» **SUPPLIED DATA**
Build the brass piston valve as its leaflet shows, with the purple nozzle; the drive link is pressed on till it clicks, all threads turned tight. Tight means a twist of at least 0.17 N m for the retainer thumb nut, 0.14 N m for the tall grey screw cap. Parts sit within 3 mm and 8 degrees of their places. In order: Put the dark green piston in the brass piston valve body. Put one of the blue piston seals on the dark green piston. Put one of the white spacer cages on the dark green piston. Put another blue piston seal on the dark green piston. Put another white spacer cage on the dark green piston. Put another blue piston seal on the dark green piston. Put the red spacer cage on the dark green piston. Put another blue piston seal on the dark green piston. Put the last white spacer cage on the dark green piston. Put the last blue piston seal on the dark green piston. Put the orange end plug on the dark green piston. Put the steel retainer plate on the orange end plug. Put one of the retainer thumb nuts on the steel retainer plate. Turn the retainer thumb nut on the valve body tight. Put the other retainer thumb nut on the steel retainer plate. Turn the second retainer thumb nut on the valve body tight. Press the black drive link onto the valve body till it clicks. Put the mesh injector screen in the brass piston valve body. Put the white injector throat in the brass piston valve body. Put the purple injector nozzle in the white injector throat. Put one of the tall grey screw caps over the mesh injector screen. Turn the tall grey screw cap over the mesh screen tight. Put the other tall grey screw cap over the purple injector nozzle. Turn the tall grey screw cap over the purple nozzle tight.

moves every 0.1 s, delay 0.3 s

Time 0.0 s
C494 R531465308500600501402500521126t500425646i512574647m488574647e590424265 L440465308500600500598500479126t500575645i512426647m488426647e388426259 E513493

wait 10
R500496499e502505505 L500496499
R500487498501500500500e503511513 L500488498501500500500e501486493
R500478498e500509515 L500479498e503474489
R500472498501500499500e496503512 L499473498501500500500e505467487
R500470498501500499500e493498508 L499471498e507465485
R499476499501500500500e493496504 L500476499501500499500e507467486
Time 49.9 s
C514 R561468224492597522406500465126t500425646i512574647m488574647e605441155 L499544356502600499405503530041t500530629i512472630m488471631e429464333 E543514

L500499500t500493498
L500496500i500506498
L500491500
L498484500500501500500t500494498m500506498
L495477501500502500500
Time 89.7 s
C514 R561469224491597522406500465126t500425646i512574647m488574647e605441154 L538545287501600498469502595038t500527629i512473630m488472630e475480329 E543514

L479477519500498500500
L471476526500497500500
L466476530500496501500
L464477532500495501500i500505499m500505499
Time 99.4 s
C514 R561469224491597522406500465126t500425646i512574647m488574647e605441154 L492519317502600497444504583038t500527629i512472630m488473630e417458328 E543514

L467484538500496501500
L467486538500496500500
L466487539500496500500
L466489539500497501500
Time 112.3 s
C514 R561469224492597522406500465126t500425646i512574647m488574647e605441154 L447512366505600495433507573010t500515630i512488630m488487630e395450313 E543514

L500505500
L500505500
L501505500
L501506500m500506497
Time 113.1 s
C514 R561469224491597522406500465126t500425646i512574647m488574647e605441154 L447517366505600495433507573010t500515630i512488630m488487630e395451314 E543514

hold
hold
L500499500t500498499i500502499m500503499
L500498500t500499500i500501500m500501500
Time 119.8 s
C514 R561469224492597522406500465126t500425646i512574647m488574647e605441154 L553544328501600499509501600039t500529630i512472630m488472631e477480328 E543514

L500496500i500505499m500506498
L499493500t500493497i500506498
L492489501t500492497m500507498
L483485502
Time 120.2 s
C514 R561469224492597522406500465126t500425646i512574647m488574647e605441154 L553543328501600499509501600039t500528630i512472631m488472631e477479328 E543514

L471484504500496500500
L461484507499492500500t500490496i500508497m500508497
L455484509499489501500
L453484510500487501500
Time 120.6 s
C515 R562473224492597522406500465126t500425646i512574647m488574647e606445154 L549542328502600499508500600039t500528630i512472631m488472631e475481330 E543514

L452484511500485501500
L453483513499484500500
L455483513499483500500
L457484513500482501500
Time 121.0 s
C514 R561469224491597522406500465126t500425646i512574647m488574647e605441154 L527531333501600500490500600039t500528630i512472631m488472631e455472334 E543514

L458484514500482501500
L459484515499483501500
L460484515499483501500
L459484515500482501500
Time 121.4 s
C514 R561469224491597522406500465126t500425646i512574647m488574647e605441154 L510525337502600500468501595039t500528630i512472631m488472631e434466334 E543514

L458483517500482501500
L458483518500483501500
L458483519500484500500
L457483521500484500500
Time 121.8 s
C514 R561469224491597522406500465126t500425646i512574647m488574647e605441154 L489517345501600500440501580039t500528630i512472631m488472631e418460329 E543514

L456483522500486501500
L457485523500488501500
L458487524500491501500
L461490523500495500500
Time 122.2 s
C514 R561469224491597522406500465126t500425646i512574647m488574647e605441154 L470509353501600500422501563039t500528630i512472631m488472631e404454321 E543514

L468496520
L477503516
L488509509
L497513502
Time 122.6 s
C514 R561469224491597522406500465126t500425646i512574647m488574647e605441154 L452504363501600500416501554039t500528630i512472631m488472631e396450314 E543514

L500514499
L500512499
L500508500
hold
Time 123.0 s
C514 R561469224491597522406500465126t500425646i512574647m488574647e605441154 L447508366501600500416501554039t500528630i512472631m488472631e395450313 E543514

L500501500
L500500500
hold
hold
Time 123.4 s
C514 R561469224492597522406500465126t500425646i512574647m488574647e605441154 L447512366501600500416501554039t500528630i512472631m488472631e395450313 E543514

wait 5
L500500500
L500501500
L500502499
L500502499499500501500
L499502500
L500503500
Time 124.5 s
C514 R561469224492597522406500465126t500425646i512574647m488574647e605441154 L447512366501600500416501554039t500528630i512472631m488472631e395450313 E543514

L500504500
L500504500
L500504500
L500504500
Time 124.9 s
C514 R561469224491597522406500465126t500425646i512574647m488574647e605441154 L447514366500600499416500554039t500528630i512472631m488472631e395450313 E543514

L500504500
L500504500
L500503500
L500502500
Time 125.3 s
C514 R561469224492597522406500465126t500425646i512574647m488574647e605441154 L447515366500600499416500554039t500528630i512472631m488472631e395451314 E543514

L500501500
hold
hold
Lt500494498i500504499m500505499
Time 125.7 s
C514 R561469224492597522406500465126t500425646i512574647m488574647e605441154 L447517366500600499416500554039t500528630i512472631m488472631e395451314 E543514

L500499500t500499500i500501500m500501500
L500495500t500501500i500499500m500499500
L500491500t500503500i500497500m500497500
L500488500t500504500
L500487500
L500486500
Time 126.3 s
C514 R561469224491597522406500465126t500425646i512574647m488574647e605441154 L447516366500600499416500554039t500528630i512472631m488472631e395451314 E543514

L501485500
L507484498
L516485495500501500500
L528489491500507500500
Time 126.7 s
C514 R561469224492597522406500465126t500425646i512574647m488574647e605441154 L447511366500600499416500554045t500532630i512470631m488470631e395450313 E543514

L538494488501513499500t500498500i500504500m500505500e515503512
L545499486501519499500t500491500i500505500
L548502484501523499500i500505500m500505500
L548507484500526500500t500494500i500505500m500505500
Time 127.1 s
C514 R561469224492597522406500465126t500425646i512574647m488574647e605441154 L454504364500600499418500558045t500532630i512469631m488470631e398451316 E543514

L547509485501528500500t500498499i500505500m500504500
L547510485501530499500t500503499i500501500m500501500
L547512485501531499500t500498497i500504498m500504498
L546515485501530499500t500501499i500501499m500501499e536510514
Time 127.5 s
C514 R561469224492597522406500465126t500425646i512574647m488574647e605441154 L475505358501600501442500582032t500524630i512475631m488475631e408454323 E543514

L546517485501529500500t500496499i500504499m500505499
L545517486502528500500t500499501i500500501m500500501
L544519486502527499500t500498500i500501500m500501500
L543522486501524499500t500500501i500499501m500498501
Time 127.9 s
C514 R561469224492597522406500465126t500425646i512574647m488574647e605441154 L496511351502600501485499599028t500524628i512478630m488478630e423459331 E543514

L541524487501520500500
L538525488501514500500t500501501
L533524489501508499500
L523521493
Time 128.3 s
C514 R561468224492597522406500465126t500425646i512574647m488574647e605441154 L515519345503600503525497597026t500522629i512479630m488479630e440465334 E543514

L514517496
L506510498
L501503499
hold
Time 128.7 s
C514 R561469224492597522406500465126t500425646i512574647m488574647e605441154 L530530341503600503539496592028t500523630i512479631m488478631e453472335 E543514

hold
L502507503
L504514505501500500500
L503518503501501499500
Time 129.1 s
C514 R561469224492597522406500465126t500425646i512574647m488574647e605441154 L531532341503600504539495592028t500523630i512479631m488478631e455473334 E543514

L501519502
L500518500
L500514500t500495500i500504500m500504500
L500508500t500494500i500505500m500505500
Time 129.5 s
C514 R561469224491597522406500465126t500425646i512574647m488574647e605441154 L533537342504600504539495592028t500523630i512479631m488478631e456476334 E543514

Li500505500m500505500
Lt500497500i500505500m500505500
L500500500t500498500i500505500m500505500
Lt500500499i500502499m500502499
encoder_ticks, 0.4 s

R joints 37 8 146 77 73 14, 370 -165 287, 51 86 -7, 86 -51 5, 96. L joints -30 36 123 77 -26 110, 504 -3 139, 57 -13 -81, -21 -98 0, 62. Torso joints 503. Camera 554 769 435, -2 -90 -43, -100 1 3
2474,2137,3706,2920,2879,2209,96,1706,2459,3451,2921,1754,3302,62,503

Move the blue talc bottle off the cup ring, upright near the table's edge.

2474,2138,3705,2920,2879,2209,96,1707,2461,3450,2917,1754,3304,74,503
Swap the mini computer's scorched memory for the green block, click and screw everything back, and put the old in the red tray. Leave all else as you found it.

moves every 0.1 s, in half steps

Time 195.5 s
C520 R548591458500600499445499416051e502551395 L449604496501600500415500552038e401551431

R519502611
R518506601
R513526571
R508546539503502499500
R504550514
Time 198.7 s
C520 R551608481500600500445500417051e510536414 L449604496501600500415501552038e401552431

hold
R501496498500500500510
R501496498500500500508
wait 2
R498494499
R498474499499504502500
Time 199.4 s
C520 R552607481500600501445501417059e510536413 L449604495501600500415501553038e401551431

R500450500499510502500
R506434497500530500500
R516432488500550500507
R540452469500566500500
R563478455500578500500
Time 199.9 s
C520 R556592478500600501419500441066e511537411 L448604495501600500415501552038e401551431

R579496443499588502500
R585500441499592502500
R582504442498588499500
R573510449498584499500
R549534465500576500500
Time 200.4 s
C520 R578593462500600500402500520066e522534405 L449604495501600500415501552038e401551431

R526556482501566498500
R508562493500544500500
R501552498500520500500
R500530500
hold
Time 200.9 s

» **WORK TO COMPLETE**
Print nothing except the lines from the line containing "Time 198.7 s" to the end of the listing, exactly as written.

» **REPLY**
Time 198.7 s
C520 R551608481500600500445500417051e510536414 L449604496501600500415501552038e401552431

hold
R501496498500500500510
R501496498500500500508
wait 2
R498494499
R498474499499504502500
Time 199.4 s
C520 R552607481500600501445501417059e510536413 L449604495501600500415501553038e401551431

R500450500499510502500
R506434497500530500500
R516432488500550500507
R540452469500566500500
R563478455500578500500
Time 199.9 s
C520 R556592478500600501419500441066e511537411 L448604495501600500415501552038e401551431

R579496443499588502500
R585500441499592502500
R582504442498588499500
R573510449498584499500
R549534465500576500500
Time 200.4 s
C520 R578593462500600500402500520066e522534405 L449604495501600500415501552038e401551431

R526556482501566498500
R508562493500544500500
R501552498500520500500
R500530500
hold
Time 200.9 s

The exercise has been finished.